Тот бросил на него удивленный взгляд; местному туризму, судя по всему, редко случалось поживиться за счет клиентов аэропорта. Хотя тут, как и почти во всех городах Франции, власти приложили немало усилий по организации пешеходных зон в центре и установке информационных щитов с историческими и культурными сведениями о Бове. Первые поселения появились здесь, видимо, за 65 000 лет до нашей эры. Город, представлявший собой укрепленный лагерь римлян, назывался Цезаромагус, затем Белловакум, «город белловаков», пока его не разрушили варвары в 275 году.
Расположенный на перекрестке торговых путей, окруженный богатыми плодородными землями, Бове уже в XI веке переживает значительный расцвет текстильной мануфактуры – сукно из Бове экспортируются в Византию. Работы по возведению собора Святого Петра (три мишленовские звездочки, имеет смысл предпринять отдельное путешествие) начались в 1225 году по инициативе графа-епископа Милона из Нантейя, но завершены не были. В своем нынешнем состоянии собор обладает, однако, самыми высокими в Европе средневековыми хорами. Упадок города, приведший к упадку ткачества и ковроделия, начался в конце XVIII века и, судя по всему, продолжался до сих пор, поскольку Джед запросто снял номер в гостинице «Кириад». До ужина ему даже казалось, что он тут вообще один. Приступая к рагу из телятины – дежурному блюду, он увидел, как в ресторан входит одинокий японец лет тридцати и, с ужасом озираясь, садится за соседний с ним столик.

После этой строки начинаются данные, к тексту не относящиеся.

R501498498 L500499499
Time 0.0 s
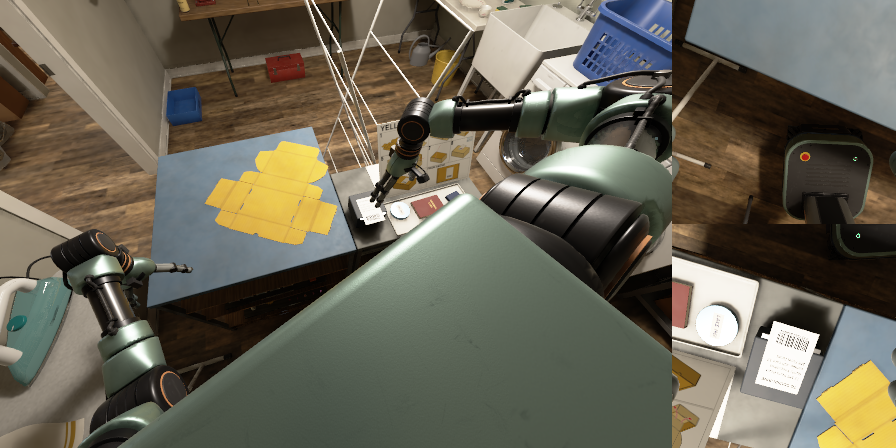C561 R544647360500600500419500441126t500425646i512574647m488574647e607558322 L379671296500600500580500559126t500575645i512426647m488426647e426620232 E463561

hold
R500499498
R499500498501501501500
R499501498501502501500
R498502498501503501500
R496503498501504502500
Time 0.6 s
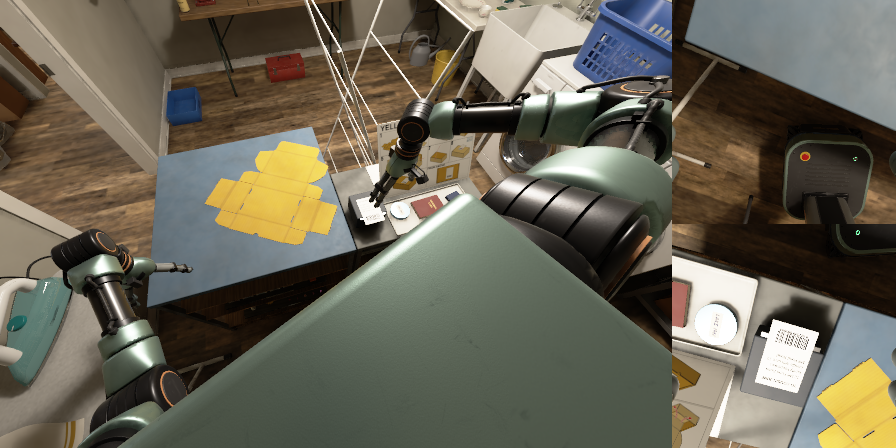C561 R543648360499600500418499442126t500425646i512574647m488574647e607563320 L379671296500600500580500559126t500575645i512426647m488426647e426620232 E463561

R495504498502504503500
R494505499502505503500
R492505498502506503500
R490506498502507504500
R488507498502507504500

Дежурное рагу повергло японца в состояние чрезвычайной тревоги; в итоге он заказал бифштекс и, получив его несколько минут спустя, грустно и нерешительно ткнул в него вилкой. Джед заподозрил, что он попробует завязать разговор, что тот и сделал, на английском языке, предварительно пососав пару картофельных соломок. Бедняга оказался служащим станкостроительной фирмы Komatsu, которой удалось впарить какой-то текстильный автомат последнего поколения единственной оставшейся в департаменте суконной фабрике. В автомате вышел из строя программный блок, и японец приехал, чтобы починить его. Для такого рода работы, пожаловался он, компания посылала раньше трех-четырех техников, ну в крайнем случае двух; но в результате чудовищного сокращения ассигнований он очутился в Бове один на один с разъяренным клиентом и сломанным агрегатом.

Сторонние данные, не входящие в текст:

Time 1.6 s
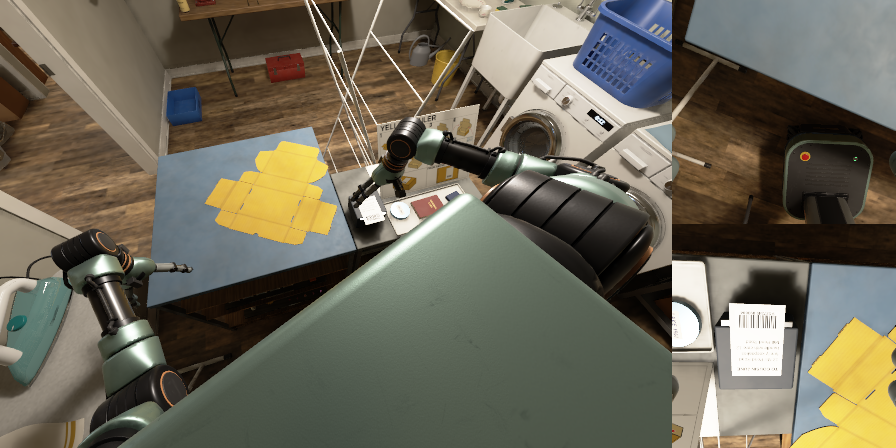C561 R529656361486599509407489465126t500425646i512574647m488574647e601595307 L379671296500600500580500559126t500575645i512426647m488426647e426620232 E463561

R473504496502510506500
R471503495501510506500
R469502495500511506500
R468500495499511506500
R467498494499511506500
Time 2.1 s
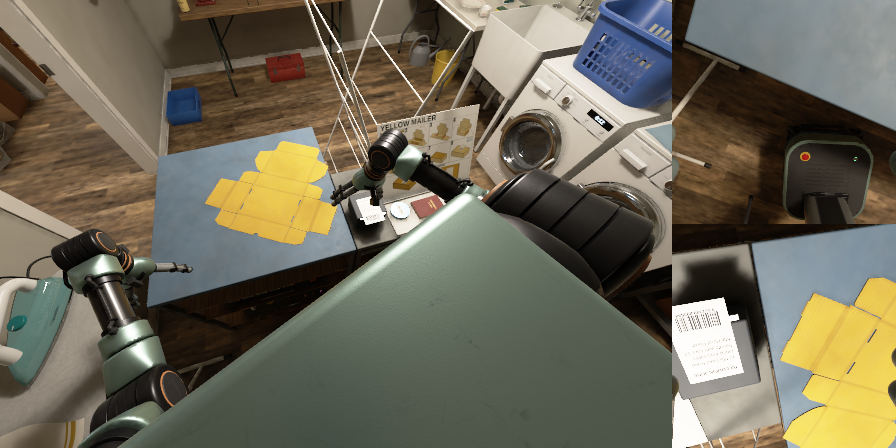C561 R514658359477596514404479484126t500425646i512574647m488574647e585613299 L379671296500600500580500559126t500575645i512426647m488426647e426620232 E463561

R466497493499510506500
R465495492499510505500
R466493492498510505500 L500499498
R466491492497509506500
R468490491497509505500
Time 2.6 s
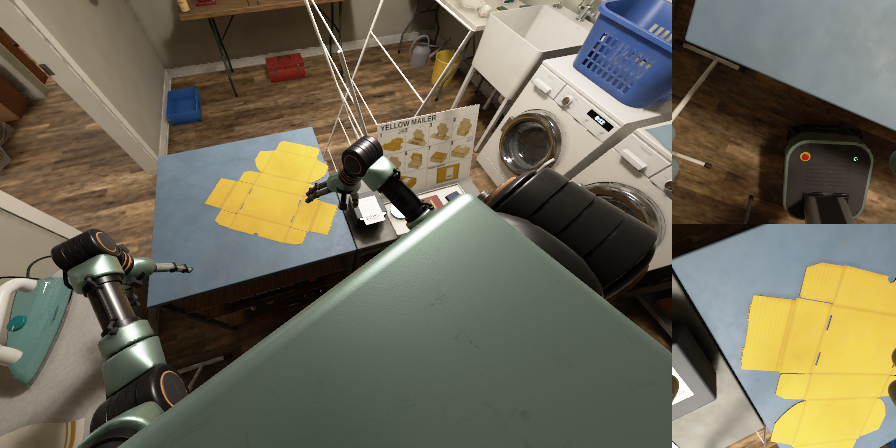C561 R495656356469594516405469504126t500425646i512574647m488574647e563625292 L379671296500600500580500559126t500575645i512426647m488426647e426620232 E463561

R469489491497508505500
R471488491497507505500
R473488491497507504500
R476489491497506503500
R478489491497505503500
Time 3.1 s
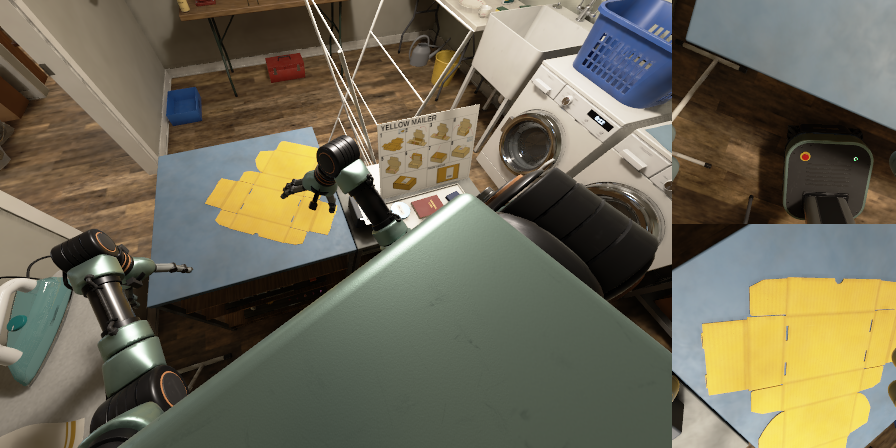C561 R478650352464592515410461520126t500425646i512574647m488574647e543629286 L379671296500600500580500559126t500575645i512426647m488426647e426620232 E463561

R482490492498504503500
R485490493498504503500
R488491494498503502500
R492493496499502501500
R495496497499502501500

Да, здорово он влип, не мог не признать Джед. Но, может быть, его смогли бы проконсультировать по телефону?
– Time difference*… – печально ответствовал японец. Может быть, к часу ночи ему удастся поймать кого-нибудь в Японии, там как раз начнется рабочий день; но пока что он тут один как перст, и в номере нет даже кабельных японских каналов. Он долгим взглядом посмотрел на нож для мяса, будто собирался экспромтом совершить сеппуку, потом все же решил отыграться на бифштексе.

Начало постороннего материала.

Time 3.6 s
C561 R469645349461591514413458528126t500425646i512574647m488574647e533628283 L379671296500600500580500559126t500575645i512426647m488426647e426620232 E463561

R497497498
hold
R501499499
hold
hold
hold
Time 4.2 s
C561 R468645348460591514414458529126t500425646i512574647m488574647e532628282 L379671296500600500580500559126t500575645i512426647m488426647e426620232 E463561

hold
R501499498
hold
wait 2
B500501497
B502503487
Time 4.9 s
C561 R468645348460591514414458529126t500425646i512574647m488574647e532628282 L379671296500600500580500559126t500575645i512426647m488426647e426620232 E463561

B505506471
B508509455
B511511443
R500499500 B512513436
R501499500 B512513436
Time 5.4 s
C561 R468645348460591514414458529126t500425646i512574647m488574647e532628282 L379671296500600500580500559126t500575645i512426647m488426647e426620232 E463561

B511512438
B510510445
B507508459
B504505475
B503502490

У себя в номере, смотря без звука «Талассу»**, Джед включил наконец мобильник. Франц оставил ему три сообщения. Он ответил мгновенно.
* Разница во времени (англ.).
** «Таласса» – старейшая передача Третьего канала французского телевидения о море, путешествиях и людях, чья профессия связана с морем.
– Ну как все прошло?
– Хорошо. Почти хорошо. Но, судя по всему, с текстом он опоздает.
– Нет, это невозможно. Мне он нужен к концу марта, иначе мы не успеем напечатать каталог.
– Я сказал ему… – Джед запнулся и бросился с головой в омут: – Я сказал, что это не страшно и что он может не торопиться.
Франц издал нечто вроде недоуменного урчания, замолк, но тут же заговорил снова напряженным голосом, явно на грани нервного срыва:
– Слушай, нам надо встретиться и обсудить. Ты можешь сейчас зайти в галерею?
– Нет, я в Бове.
– В Бове? Что ты забыл в Бове?
– Решил взять тайм-аут. Тайм-аут в Бове, это чудо что такое.
Поезд в Париж отходил в 8.47. Путь до Северного вокзала занял немногим больше часа, и в одиннадцать Джед уже был в галерее, в обществе приунывшего Франца.
– Знаешь, ты у меня не один такой, – с упреком сказал он. – Если выставка не состоится в мае, я вынужден буду перенести ее на декабрь.
Через десять минут появилась Мэрилин, и к ним вернулось хорошее настроение.
– Декабрь – это отлично, я – за, – сразу заявила она и продолжала с плотоядным задором: – Мне хватит времени на обработку английских журналов, их надо брать за горло загодя, эти английские журналы.
– Ну, значит, в декабре, – уступил Франц, мрачный и побитый.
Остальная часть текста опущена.